Bicanic Iva, Snetselaar Hanneke, De Jongh Ad, Van de Putte Elise
National Psychotrauma Center for Children and Youth, University Medical Center Utrecht, Utrecht, the Netherlands.
Department of Behavioral Sciences, Academic Centre for Dentistry in Amsterdam (ACTA), University of Amsterdam and VU University in Amsterdam, Amsterdam, the Netherlands ; School of Health Sciences, Salford University, Manchester, United Kingdom.
Eur J Psychotraumatol. 2014 Jun 18;5. doi: 10.3402/ejpt.v5.23645. eCollection 2014.

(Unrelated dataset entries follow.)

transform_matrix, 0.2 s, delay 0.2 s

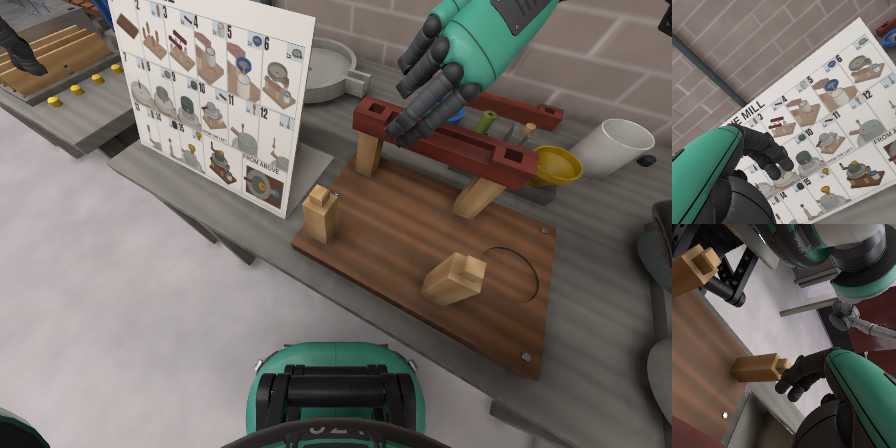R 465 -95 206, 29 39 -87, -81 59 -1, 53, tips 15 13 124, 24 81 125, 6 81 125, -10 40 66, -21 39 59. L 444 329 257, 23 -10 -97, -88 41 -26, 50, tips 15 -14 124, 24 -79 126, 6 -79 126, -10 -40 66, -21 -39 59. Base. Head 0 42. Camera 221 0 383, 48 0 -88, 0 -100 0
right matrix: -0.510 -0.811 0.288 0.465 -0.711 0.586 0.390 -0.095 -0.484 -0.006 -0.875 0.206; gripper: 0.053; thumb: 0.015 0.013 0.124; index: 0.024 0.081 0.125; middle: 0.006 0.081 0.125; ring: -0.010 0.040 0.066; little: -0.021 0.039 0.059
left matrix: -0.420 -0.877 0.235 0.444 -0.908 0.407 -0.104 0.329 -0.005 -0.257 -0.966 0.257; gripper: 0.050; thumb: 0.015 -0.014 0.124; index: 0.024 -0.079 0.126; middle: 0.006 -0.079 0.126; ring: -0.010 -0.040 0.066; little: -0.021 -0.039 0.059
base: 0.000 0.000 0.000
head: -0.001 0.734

Prior research endorsed the establishment of sexual assault centres in the Netherlands because of the potential benefit for victims' mental recovery. In 2012, the first Dutch sexual assault centre was founded at the University Medical Center Utrecht. The aim of the centre is to provide 24/7 coordinated and integrated services (i.e., medical, forensic, and psychological) in one location.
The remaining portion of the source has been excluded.